25 I use the quotation marks here because “Blind Tom” was the name used to advertise Thomas when he performed. His actual name was Thomas Wiggins Bethune (Wiggins representing the surname of his enslaved father), but he was also known as Thomas Greene Bethune (Greene being the surname of his enslaved mother). Bethune was the surname of Thomas’s enslaver.

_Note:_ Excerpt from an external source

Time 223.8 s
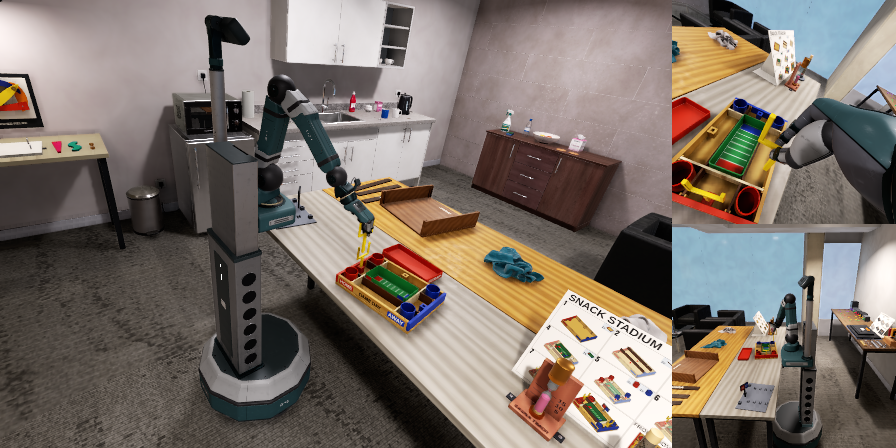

26 Davis inaccurately identifies Thomas’s enslaver at the time his musical ability became apparent as Perry H. Oliver. Oliver was actually Thomas’s stage manager, hired by James Neil Bethune, a Georgian lawyer and Thomas’s “owner,” to exhibit “Blind Tom” in public venues, a lucrative proposition for both men. We should not condemn her for this error, however, for future scholars Rose and Pfaelzer make their own mistakes in the biographical information they give for Thomas: Rose identifies the man who bought Thomas and his parents as Cauthen (46), and CitationPfaelzer writes that “‘Blind Tom’ … [was] displayed by his master,” who “took him on a tour that is said to have earned $100,000 in the first year” (76, 100). Bethune, and later his son John, did exhibit “Blind Tom” at various points in time, but it was Oliver who first took him on tour. Pfaelzer also says that “Blind Tom” was never exhibited in Europe, but we now know that Bethune took Thomas on a European concert tour in 1866. Unfortunately, because of the celebrity status of “Blind Tom,” quite a bit of confusing information has been made available to those interested in knowing about the real Thomas. Today, we have two biographies of his life that may help to correct and eradicate the misinformation; see CitationO’Connell and CitationSouthall.

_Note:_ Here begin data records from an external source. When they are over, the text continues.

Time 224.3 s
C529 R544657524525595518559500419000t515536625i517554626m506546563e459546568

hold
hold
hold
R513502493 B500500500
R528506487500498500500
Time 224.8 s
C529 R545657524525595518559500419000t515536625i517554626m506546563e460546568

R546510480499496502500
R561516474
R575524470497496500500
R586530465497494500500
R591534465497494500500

27 Pfaelzer criticizes Davis for “presum[ing]” to know the suffering of and to speak for the enslaved Ben and Thomas, writing that “[i]n ‘John Lamar’ and ‘Blind Tom,’ Davis … put[s] presumably unspoken assumptions and histories into words, to interpret through representation” (105). Although as a white woman she could not truly feel the horror of the young musician’s circumstance, Davis does try to honor his struggle through the representation of “something that took all the pain and pathos of the world into its weak, pitiful cry” (“Blind Tom” 94).

28 Joe is her “twin” brother in this version of the story (214); in the Atlantic, he is the “nearest to Ellen in age” of the Carrol children (23).

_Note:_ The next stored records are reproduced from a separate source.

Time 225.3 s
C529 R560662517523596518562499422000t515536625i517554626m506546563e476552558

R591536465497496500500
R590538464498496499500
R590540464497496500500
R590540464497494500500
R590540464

29 In Peterson’s (1863), Ellen tells one of the women in the house with her, “I’ve packed some of my own clothes, and Joe’s shirts as he left behind, an’ his gold sleeve buttons” (215). Ellen carries “her Testament, their two or three silver spoons, Joe’s box of Sunday collars, and what little money was left” in the Atlantic story (1865) (25). Davis recalls in Bits of Gossip (1904) that Ellen “had but a few dollars, and soon lost them in the cars. She carried nothing with her but a little bag filled with Joe’s neckties and bits of finery which she thought he would need” (84). The discrepancies in the three accounts, written over a period of more than forty years, are relevant in that they prove Ellen remained important in Davis’s life between the first telling of her story and the last. Though a “commoner,” Ellen was a woman Davis never forgot. Albeit every time she told the story the small details changed, the essence of “Ellen” remained the same, somehow making Ellen’s journey more real, perhaps even legendary.

30 “Paul Blecker,” published in the Atlantic in 1863, is one of Davis’s Civil War stories.

31 Much later, in “Stories that Stay,” Phelps acknowledges “a sense of personal indebtedness” to the author of “Life in the Iron-Mills” (see pages 119–20). Rose identifies two other nineteenth-century authors who were inspired by Davis, “Louisa May Alcott and Helen Hunt Jackson” (168).